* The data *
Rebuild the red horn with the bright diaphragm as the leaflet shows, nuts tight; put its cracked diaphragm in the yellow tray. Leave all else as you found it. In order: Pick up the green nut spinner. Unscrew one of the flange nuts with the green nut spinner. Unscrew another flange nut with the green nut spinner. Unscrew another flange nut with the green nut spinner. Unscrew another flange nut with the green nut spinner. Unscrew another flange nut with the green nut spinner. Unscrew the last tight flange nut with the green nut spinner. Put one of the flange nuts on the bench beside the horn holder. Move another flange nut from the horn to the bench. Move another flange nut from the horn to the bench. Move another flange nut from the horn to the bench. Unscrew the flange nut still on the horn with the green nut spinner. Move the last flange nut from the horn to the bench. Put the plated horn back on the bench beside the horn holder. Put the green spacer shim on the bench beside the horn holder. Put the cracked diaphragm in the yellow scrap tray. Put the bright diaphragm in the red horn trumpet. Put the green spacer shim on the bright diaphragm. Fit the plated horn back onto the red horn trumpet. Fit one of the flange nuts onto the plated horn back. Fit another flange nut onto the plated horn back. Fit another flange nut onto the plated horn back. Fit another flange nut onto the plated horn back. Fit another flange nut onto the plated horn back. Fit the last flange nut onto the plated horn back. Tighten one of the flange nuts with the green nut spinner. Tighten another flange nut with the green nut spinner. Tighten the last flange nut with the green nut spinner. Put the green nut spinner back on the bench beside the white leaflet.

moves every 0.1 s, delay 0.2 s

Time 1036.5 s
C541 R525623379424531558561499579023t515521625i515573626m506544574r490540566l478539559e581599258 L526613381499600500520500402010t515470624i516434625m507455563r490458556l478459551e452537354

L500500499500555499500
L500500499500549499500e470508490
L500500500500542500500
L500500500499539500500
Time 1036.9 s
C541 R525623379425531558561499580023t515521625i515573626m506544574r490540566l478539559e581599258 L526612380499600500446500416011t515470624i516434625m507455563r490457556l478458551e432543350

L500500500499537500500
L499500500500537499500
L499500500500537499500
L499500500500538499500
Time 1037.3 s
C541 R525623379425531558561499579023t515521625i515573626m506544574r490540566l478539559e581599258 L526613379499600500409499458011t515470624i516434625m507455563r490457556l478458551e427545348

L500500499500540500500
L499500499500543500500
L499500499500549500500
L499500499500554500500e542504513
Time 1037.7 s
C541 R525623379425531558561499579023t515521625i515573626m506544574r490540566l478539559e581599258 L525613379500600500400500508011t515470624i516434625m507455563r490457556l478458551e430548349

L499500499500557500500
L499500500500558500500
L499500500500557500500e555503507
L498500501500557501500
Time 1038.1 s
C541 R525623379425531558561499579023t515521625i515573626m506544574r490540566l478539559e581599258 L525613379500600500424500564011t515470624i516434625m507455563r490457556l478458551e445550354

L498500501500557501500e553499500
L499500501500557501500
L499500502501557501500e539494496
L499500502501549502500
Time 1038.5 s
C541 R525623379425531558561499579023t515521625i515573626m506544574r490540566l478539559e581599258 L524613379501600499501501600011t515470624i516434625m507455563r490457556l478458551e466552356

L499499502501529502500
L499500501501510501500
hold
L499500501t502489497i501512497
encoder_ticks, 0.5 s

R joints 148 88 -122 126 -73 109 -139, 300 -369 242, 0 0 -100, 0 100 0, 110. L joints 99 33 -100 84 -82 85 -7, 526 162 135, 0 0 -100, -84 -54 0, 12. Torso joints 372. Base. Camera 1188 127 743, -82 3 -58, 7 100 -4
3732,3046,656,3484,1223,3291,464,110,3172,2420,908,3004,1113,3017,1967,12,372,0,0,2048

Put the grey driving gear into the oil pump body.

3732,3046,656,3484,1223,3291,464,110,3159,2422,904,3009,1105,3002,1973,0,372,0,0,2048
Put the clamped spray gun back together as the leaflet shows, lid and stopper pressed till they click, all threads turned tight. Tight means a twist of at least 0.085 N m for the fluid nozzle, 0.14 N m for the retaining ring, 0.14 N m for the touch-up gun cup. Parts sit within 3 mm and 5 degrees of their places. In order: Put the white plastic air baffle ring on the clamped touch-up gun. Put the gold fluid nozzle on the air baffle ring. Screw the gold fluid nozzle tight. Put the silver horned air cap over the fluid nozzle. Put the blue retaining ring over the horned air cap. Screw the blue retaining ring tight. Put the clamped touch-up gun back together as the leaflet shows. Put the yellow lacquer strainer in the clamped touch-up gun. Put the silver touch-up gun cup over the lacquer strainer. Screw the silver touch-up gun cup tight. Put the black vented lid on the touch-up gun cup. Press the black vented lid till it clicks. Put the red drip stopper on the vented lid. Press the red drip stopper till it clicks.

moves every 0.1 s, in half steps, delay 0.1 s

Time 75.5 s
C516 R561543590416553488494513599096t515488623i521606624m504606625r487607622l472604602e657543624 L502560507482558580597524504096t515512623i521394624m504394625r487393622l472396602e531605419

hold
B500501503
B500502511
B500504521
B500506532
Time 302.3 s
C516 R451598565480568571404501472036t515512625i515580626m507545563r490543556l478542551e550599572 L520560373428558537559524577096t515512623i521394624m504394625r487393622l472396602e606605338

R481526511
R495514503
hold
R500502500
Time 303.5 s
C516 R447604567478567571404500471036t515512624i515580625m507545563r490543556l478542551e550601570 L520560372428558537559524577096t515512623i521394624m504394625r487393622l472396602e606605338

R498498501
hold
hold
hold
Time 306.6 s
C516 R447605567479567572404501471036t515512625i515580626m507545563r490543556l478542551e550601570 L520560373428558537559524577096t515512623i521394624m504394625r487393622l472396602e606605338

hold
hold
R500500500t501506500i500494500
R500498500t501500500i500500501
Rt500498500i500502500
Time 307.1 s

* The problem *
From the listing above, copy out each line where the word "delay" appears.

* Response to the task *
moves every 0.1 s, delay 0.2 s
moves every 0.1 s, in half steps, delay 0.1 s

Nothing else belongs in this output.